I remember the wake of Grandpa Charlie’s funeral. We were at the funeral home and there was a dark room filled with flowers. The smell was sickeningly sweet. They were supposed to be comforting; they were supposed to be votive offerings of peoples’ condolences and love. It’s just ironic because they smelled so fake. There were purple daisies in there– that’s so unnatural! Sometimes I’ll be walking along and I’ll get a whiff of that fake smell again and I’m right back in that dark room.
I couldn’t go in there for the longest time. I sat outside in the..lobby? If you can call it that, sure. I sat there, too scared to go in and see him lying in that box. I remember how his wife came out and hugged me. There was a lot of drama with her because they had only been married for a few years. I didn’t really like her either. No one really liked her.
I peeked into the room. I could see the tip of his sharp nose and just a hint of his forehead poking out over the side of the casket. I slowly worked my way in and settled myself on a couch on the far side of the room. All four of his high school yearbooks sat on a table and I found every picture of him in them. He was so good looking, so smart, so promising. He looked pretty much the same now, just older. He was a lawyer, you know. I was so proud of him.
Eventually someone, I don’t remember who, walked me up to the casket, and I looked at him. I could tell that he had makeup on. He was dark-skinned naturally, but the makeup faked this matte brown color that he just..wasn’t. His fingers looked so long folded up on his stomach. I expected him to get up; to look at me and smile and hug me and tell me it was okay, that he was just kidding. Then we would all laugh and go back to his house and have some chili. I wondered if he was wearing that cologne that smelled so characteristically like him. He probably wasn’t. All I could smell were those damn flowers. His second ex-wife, my step-step-ex-grandmother (the prefixes are superfluous, really), grabbed his hands and kissed his forehead in tears. I didn’t know how she could do that. I didn’t know how she could touch his cold dead flesh and feel anything but eeriness and fear.

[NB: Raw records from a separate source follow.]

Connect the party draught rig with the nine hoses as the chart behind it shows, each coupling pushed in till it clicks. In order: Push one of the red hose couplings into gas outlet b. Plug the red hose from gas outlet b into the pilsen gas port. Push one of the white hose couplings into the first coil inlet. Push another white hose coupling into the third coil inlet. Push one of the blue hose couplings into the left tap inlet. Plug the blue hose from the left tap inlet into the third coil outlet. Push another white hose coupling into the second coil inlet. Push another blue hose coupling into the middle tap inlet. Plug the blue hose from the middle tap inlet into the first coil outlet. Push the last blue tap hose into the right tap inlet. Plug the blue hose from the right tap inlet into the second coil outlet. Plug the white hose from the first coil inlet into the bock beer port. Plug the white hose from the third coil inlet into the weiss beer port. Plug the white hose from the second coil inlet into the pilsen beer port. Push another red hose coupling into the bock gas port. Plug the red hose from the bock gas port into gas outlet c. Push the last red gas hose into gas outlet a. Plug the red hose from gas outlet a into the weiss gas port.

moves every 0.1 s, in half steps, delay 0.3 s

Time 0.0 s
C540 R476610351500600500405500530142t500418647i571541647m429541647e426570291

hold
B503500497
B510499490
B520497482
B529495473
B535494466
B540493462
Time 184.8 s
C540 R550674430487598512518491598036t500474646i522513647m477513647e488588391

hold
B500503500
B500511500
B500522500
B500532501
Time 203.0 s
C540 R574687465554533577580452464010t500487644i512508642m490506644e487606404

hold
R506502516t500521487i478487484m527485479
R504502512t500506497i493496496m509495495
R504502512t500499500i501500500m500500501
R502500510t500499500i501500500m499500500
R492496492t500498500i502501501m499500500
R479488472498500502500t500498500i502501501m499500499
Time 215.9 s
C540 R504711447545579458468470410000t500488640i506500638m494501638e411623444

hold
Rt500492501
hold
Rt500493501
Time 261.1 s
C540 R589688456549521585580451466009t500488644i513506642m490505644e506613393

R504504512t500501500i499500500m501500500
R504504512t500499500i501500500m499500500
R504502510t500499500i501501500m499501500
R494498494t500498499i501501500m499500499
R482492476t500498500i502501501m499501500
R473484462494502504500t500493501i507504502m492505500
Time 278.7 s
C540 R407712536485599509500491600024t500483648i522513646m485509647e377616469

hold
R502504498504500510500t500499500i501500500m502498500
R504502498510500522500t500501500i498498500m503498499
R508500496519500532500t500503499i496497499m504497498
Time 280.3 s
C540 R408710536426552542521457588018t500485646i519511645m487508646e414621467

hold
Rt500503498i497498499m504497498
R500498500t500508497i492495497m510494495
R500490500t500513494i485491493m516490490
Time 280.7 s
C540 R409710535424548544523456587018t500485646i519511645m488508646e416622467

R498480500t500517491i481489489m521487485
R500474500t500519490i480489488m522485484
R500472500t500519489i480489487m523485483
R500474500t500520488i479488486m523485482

I’ve always feared death. The idea of keeping a dead body in my house was just inconceivable. No way. I would be scared that it would come back to life and haunt me. But after listening to Dembosky’s story I’ve realized that the body is just the vessel through which the animation of life takes place. It’s like the picture frame that once housed a masterpiece. The fact that it is carbon-based and now decomposing is just an extra little tidbit, an insignificant detail. I guess I can understand wanting to hold onto it for as long as I can.
I feel like the family is still reeling from his death. We haven’t fully recovered. It’s been five or six years now, I guess. I wish I could call him up and tell him about my plans. I want him to come to my graduation in May and tell me how proud he is. I want him to read this blog. I still miss him. It’s weird because I’ve never been particularly attached in personal relationships. If this had not have happened, I never would have imagined that after five years, I could still cry about the loss of a person. But here I am. It’s raw human emotion, and although it is sad, I also find it to be refreshing and relieving. I go through so much of my life feigning appropriate emotions for situations; seldom do I genuinely and wholeheartedly feel something with all of my being.